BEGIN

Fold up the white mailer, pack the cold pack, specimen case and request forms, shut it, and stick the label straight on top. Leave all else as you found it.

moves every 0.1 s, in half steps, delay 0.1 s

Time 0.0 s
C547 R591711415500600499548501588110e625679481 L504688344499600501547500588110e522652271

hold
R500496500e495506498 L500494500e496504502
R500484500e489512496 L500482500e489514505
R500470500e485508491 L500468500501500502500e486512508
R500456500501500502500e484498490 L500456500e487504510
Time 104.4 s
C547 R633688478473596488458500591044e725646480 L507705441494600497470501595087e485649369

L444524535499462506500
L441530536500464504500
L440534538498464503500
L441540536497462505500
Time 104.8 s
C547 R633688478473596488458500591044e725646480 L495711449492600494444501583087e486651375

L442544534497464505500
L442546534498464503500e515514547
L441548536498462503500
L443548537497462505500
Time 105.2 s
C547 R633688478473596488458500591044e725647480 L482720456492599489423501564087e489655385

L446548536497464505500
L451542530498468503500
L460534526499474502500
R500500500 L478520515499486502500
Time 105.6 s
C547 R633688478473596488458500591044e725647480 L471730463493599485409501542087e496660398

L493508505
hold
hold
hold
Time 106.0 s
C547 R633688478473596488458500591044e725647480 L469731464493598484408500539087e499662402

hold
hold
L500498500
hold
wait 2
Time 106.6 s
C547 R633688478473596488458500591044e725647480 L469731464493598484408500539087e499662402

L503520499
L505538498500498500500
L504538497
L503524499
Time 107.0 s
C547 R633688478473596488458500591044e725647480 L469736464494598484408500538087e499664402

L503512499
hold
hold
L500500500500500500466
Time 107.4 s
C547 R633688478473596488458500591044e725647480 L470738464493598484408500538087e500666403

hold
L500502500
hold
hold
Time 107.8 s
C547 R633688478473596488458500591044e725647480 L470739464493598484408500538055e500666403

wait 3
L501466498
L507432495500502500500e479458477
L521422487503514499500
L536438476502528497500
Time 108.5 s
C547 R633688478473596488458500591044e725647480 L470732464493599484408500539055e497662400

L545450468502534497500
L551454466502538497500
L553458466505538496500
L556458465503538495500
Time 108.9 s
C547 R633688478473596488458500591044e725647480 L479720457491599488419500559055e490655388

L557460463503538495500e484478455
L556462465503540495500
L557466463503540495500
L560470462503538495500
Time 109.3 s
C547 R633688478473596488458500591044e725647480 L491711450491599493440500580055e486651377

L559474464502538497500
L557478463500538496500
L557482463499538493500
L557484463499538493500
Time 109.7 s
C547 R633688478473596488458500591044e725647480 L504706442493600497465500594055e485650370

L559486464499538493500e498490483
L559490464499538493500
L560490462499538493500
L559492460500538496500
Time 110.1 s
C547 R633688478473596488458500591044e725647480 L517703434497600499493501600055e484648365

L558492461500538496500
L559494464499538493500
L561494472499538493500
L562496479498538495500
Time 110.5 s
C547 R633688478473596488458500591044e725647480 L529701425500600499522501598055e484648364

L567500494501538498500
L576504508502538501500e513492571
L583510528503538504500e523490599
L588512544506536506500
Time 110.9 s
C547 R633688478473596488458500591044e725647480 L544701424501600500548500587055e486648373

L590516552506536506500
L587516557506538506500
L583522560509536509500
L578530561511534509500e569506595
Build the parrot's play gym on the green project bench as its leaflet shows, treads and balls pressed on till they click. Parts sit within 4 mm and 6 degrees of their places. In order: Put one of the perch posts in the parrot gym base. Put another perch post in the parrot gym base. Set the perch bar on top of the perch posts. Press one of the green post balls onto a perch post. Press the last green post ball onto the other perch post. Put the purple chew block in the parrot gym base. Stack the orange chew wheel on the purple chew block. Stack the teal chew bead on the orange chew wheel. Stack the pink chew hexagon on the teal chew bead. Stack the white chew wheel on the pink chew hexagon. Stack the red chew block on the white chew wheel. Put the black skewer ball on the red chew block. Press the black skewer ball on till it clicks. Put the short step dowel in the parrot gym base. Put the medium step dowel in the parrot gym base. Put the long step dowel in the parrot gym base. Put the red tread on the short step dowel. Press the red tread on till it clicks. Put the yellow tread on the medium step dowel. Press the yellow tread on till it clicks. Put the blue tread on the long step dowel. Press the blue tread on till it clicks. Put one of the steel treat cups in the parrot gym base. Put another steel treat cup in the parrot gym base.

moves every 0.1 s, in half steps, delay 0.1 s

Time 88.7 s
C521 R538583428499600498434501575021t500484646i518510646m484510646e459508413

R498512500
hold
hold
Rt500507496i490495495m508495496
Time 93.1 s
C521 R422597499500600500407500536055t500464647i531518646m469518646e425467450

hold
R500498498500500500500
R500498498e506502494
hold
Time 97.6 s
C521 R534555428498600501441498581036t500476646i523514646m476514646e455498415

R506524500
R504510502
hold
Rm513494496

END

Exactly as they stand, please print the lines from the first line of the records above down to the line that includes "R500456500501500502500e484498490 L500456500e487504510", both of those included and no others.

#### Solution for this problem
Fold up the white mailer, pack the cold pack, specimen case and request forms, shut it, and stick the label straight on top. Leave all else as you found it.

moves every 0.1 s, in half steps, delay 0.1 s

Time 0.0 s
C547 R591711415500600499548501588110e625679481 L504688344499600501547500588110e522652271

hold
R500496500e495506498 L500494500e496504502
R500484500e489512496 L500482500e489514505
R500470500e485508491 L500468500501500502500e486512508
R500456500501500502500e484498490 L500456500e487504510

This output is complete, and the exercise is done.